Instrumented Worker Pool
Let’s implement a worker pool with comprehensive instrumentation:
package main
import (
"fmt"
"sync"
"sync/atomic"
"time"
)
// Metrics collects performance data about the worker pool
type Metrics struct {
TasksSubmitted atomic.Int64
TasksCompleted atomic.Int64
TasksRejected atomic.Int64
TasksFailed atomic.Int64
QueueTimeNanos atomic.Int64
ProcessTimeNanos atomic.Int64
TaskCount atomic.Int64 // Current tasks in queue or being processed
}
// AvgQueueTime returns the average time tasks spend in the queue
func (m *Metrics) AvgQueueTime() time.Duration {
completed := m.TasksCompleted.Load()
if completed == 0 {
return 0
}
avgNanos := m.QueueTimeNanos.Load() / completed
return time.Duration(avgNanos) * time.Nanosecond
}
// AvgProcessTime returns the average time to process tasks
func (m *Metrics) AvgProcessTime() time.Duration {
completed := m.TasksCompleted.Load()
if completed == 0 {
return 0
}
avgNanos := m.ProcessTimeNanos.Load() / completed
return time.Duration(avgNanos) * time.Nanosecond
}
// InstrumentedTask represents a task with timing information
type InstrumentedTask struct {
Execute func() error
EnqueuedAt time.Time
StartedAt time.Time
FinishedAt time.Time
}
// InstrumentedPool represents a worker pool with performance instrumentation
type InstrumentedPool struct {
workers int
tasks chan *InstrumentedTask
wg sync.WaitGroup
quit chan struct{}
metrics Metrics
sampleRate int // Sample rate for detailed metrics (1 = all tasks, 10 = 10% of tasks)
}
// NewInstrumentedPool creates a new instrumented worker pool
func NewInstrumentedPool(workers, queueSize, sampleRate int) *InstrumentedPool {
return &InstrumentedPool{
workers: workers,
tasks: make(chan *InstrumentedTask, queueSize),
quit: make(chan struct{}),
sampleRate: sampleRate,
}
}
// Start launches the worker pool
func (p *InstrumentedPool) Start() {
for i := 0; i < p.workers; i++ {
p.wg.Add(1)
go func(workerID int) {
defer p.wg.Done()
for {
select {
case task, ok := <-p.tasks:
if !ok {
return // Channel closed
}
// Record start time
task.StartedAt = time.Now()
// Calculate and record queue time
queueTime := task.StartedAt.Sub(task.EnqueuedAt)

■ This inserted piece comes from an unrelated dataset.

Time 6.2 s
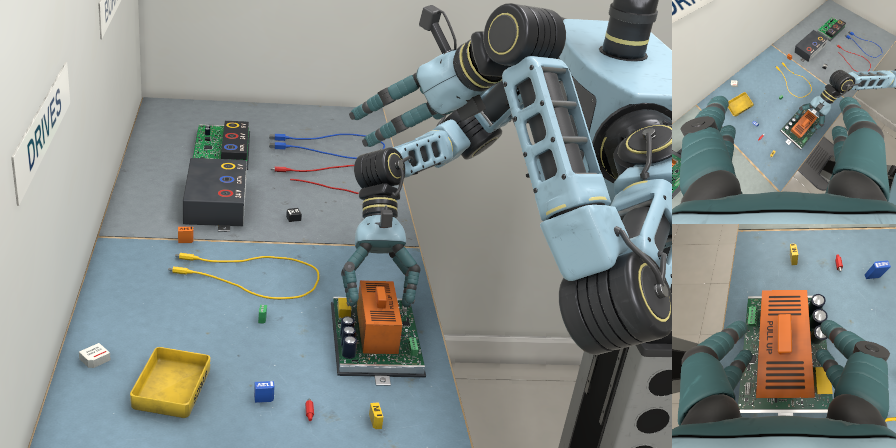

p.metrics.QueueTimeNanos.Add(int64(queueTime))
// Execute the task
err := task.Execute()
// Record finish time
task.FinishedAt = time.Now()
// Calculate and record process time
processTime := task.FinishedAt.Sub(task.StartedAt)

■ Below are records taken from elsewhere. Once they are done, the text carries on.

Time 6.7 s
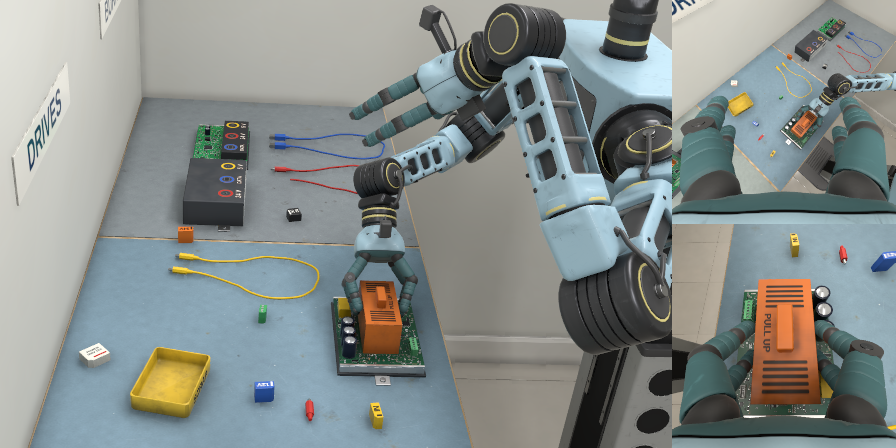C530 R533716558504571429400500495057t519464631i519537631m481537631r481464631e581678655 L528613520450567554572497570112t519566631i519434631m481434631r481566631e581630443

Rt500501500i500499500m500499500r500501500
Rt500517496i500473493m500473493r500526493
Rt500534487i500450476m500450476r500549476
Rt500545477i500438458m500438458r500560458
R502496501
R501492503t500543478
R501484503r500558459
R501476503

p.metrics.ProcessTimeNanos.Add(int64(processTime))
// Update metrics
p.metrics.TasksCompleted.Add(1)
p.metrics.TaskCount.Add(-1)
if err != nil {
p.metrics.TasksFailed.Add(1)
}
// Detailed logging for sampled tasks
if p.metrics.TasksCompleted.Load()%int64(p.sampleRate) == 0 {
fmt.Printf("Task completed: queue_time=%v process_time=%v error=%v\n",
queueTime, processTime, err)
}
case <-p.quit:
return
}
}
}(i + 1)
}
// Start metrics reporter
go p.reportMetrics()
}
// Submit adds a task to the pool
func (p *InstrumentedPool) Submit(execute func() error) bool {
task := &InstrumentedTask{
Execute: execute,
EnqueuedAt: time.Now(),
}
select {
case p.tasks <- task:
p.metrics.TasksSubmitted.Add(1)
p.metrics.TaskCount.Add(1)
return true
default:
p.metrics.TasksRejected.Add(1)
return false
}
}
// reportMetrics periodically reports pool metrics
func (p *InstrumentedPool) reportMetrics() {
ticker := time.NewTicker(5 * time.Second)
defer ticker.Stop()
for {
select {
case <-ticker.C:
p.logMetrics()
case <-p.quit:
return
}
}
}
// logMetrics logs the current metrics
func (p *InstrumentedPool) logMetrics() {
fmt.Printf("\n--- Worker Pool Metrics ---\n")
fmt.Printf("Tasks Submitted: %d\n", p.metrics.TasksSubmitted.Load())
fmt.Printf("Tasks Completed: %d\n", p.metrics.TasksCompleted.Load())
fmt.Printf("Tasks Rejected: %d\n", p.metrics.TasksRejected.Load())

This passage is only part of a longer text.